Search code examples
c++regex-group

C++ regex capture is dropping last char in email validator


C++ Shell Online Execution Link: http://cpp.sh/5z2uq

I am writing a regex to validate an email ID which can have multiple dots and plus characters in its local name and can only have one dot in the domain name.

The problem I'm facing now is in capture group. My domain name capture, i.e. group #2 is working as expected, as seen in the output.
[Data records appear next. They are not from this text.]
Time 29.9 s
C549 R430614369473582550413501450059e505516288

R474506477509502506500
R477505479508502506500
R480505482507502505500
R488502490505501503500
But, when I try to capture local name i.e. group #1,

it is not supposed to capture anything past the '+' sign not including '+', and after capturing local name, output has a missing last character.

Please take a look at my C++ regex code:

#include <iostream>
#include <regex>
using namespace std;
int main()
{
    string str;
    vector<string> emails = {
            "local@domain.com",
            "local.constant@domain.com",
            "local+addon@domain.com",
            "local.constant+addon@domain.com",
            "local@domain.c.o.m"
        };

    for(auto ele : emails)
    {
        str = ele;
        
        regex e("([\\w+\\.]+)\\+*[\\+\\w]+\\@([\\w]+\\.[\\w]+)$");
        smatch parts;
        bool match = regex_match(str,parts,e);
        
        if(match==true)
        {
            cout << "Local  : " << parts.str(1) << endl;
            cout << "Domain : " << parts.str(2) << endl;
            cout << "Valid Email ID: " << ele << endl << endl;
        }
        else
        {
            cout << "Invalid Email ID: " << ele << endl << endl;
        }
    }

    return 0;
}

Output:

Local : loca
Domain : domain.com
Valid Email ID: local@domain.com

Local : local.constan
Domain : domain.com
Valid Email ID: local.constant@domain.com

Local : local+addo
Domain : domain.com
Valid Email ID: local+addon@domain.com

Local : local.constant+addo
Domain : domain.com
Valid Email ID: local.constant+addon@domain.com

Invalid Email ID: local@domain.c.o.m

Notice how, in the local variable, my regex group capture is dropping the last character.

Questions:

  1. How do I group capture till the '+' sign
  2. How do I make the group capture not drop the last character?

Solution

  • You can use this expression:

    "([\\w.]+)(?:\\+[\\w]+)*\\@([\\w]+\\.[\\w]+)$"
    

    The first part ([\\w.]+) matches the Local part (i.e. any word character or dot)
    The second part (?:\\+[\\w]+)* denotes a non-capturing group repeated 0 or more times (matching a plus sign folowed by one or more word characters).
    The third part \\@ matches the @ character.
    The last part ([\\w]+\\.[\\w]+) matches the Domain part (i.e. two words separated with one dot), which you got right.